The momentum of a body is the quantity of motion it has due to its mass and velocity.

We understand the fact that moving item possesses a quality by means of which it puts in a force on anything that tries to stop it. The faster the object is moving, the more difficult is to stop it. Similarly, if two items move at the exact same speed, then it is more difficult to stop the massive of the two.
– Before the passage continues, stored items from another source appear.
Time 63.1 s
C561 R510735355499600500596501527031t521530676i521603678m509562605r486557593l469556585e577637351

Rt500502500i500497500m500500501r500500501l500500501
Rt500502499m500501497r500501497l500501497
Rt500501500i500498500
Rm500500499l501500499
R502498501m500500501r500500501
This quality of the moving body was called the quantity of motion of the body, by Newton. This term is now called linear momentum of the body and is specified by the relation.

**Mathematical Form**

Linear momentum = p = mv

ln this expression,** v** is the speed of the mass **m**. Direct momentum is, therefore, a vector quantity and has the direction of speed.

**SI Unit**

The SI unit of momentum is kg metre – per second (**kgms ^{-1}**). It can likewise be expressed as newton second(

**Ns**).

**Momentum and Newton’s Second Law of Motion**

**Statement**

When a force acts on a body, it produces an acceleration in the body and will be equal to the rate of change of momentum of the body.

**Explanation**

Consider a body of mass m moving with an initial velocity v** _{i}**. Suppose an external force F acts on it for time t after which velocity ends up being v

**. The acceleration produced by this force is given by**

_{f}a = v

– v_{f }/ t_{i }

By Newton’s 2^{nd} law of motion acceleration, a is

a = F/m

Comparing the two values of acceleration

F/m= v

– v_{f }/ t_{i }

Now,

F x t=mv

-mv_{f }_{i}

Where

- m v
initial momentum_{i –> } - mv
final momentum_{f –>}

The change in momentum amounts to the product of force and the time for which force is applied. This kind of the second law is more general than the type F =ma since it can easily be extended to account for changes as the body accelerates when its mass also alters. For example, as a rocket speeds up, it loses mass because its fuel is burnt and ejected to offer higher thrust.